Now there are mouths to feed. There are families, roadies, band members, business staff, drivers, and equipment…all of it falls at my feet. It is an alligator that seems to grow bigger and bigger and bigger with time. As it does, it consumes more and more all the while demanding more from me. Long have I had the emptiness inside me but now, along with that feeling, I also have the pressures of the alligator gnawing at my heels and I am convinced that one day he will consume me as well. For now, I try to stay a couple of steps ahead.
Then there are also the doubts that creep in when I rest my head on the pillow for the night. How long does fame last? What happens when they no longer buy my songs or tickets to my shows? How do the bills get paid? Sure, I can tell myself that I have the talent to remain a force in the business for many, many years but, at the same time, I can make you a long list of former entertainers who said the same thing and now can’t sell pencils on the sidewalk. For most of us, the run is short and the fame is fleeting. Maybe that is the source of the emptiness that I feel. Maybe I am on a train to nowhere that is destined to derail somewhere down the track. I think that might be a given in this business.

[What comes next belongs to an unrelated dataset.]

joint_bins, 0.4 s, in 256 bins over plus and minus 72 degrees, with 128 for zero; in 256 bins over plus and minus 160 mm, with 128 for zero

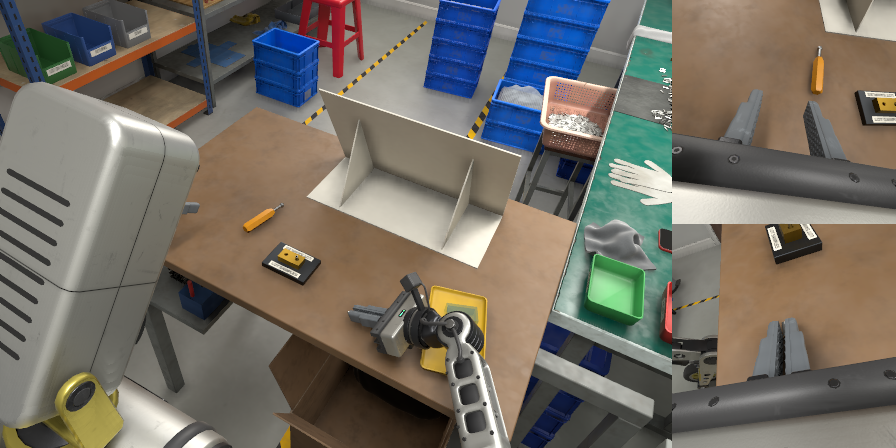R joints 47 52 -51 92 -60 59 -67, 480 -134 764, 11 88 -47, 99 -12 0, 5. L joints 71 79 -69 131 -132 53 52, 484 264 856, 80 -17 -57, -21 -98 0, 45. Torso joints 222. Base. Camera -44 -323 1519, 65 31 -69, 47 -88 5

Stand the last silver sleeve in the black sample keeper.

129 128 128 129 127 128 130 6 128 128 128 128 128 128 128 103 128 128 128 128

Once enough success is achieved and there is plenty money on the table, there are only two factors that come into play. One is drugs…a staple of this industry. Johnny Cash, Elvis, and others used “uppers” to deal with the later hours and travel demands between stops. Then they threw in “downers” to relax them once it came time to sleep. Addiction was never a consideration until it happened to them. Then the social drugs made their way into the business…the cocaine and in some cases, heroin. Both are common in this business because they make a social statement…”I can afford it so I do”. For me, thus far, I have avoided that temptation but I am constantly surrounded by it. Then there is the paranoia. Everyone is your fan; everyone wants to be your friend. Everyone sees the money and fame thus they try to insert themselves into being a part of it. Soon fears arise that someone might be stealing me blind and my mind begins to want to want to get rid of those around me. My ability to trust people is diminishing with my success.
I glance out the bus window at the rolling countryside and smile. My mind dwells on the success that I have achieved. I admit that I yearned for it and pursued it relentlessly in my early years. I chased that elusive butterfly and caught it in my net. The irony of it all is that it is nothing like I imagined it to be and somewhere within the framework of it all I have buried my talents and traded my soul for this addiction of sorts that I cannot tame. Maybe that is the emptiness that I feel at this moment gazing through the tinted glass.